Higher inflation and lower interest rates mean there’s no longer any fixed-income investment where you won’t lose money in real terms.
Three days from now, the Centre will come out with the 2013-14 budget. It’s a big budget, big in the sense of what it needs to do and what’s expected of it.
From larger questions like the fiscal deficit, to matters like tax-saving investments, there are huge expectations from this budget.
Unfortunately, in one aspect crucial to almost all savers today, the battle is already lost. The returns on fixed-income investments are now well below the real inflation rate.
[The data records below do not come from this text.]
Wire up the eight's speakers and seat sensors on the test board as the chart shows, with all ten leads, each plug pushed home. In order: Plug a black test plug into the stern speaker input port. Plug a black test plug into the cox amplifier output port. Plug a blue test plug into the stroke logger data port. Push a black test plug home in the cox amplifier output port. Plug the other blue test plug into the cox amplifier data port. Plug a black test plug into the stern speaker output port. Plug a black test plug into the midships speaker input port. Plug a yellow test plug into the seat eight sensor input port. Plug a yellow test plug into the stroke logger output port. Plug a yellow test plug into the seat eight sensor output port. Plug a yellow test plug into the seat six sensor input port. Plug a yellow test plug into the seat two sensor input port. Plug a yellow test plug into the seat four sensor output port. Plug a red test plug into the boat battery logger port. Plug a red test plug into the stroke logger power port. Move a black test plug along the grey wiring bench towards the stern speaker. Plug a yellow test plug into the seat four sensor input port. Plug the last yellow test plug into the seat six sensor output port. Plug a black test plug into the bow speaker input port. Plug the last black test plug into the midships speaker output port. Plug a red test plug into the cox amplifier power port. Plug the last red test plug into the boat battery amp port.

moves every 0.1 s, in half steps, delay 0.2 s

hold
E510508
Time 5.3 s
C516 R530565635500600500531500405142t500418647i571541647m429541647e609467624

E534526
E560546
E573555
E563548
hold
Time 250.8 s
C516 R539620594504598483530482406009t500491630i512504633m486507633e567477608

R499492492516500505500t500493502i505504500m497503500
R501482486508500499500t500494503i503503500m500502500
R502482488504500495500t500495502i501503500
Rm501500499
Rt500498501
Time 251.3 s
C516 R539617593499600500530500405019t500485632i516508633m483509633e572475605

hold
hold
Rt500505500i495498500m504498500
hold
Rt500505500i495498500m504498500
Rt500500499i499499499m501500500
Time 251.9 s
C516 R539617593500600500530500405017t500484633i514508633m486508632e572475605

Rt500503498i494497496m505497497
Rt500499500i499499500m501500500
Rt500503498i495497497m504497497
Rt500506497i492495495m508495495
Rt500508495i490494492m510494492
What’s worse, they are going to stay that way.
Oh I know the RBI has lowered interest rates because wholesale inflation is creeping downwards but really, for people at the receiving end of inflation, the WPI is little more than a cruel joke.
The government’s own consumer price index is close to 11% and climbing. What’s worse, the real inflation faced by people is far worse.
Recently, a friend’s driver had asked for a raise eight months after the last one. The conversation went into how the driver spent his monthly salary of Rs.12,000.
Even with considerable frugality, his expense were higher by 20% over the last year! Every working class family is in the same boat so don’t be surprised if you see more and more of the kind of strike you did last week.
Of course, this man has no scope for saving, but even if he did, it would be stupid. He might be better off buying a year’s supply of wheat, dal and rice rather than putting money in some savings account.
That’s the hard truth about inflation and savings. For those not interested in equities, there’s no way to save in which inflation won’t rapidly eat away the real value of your money.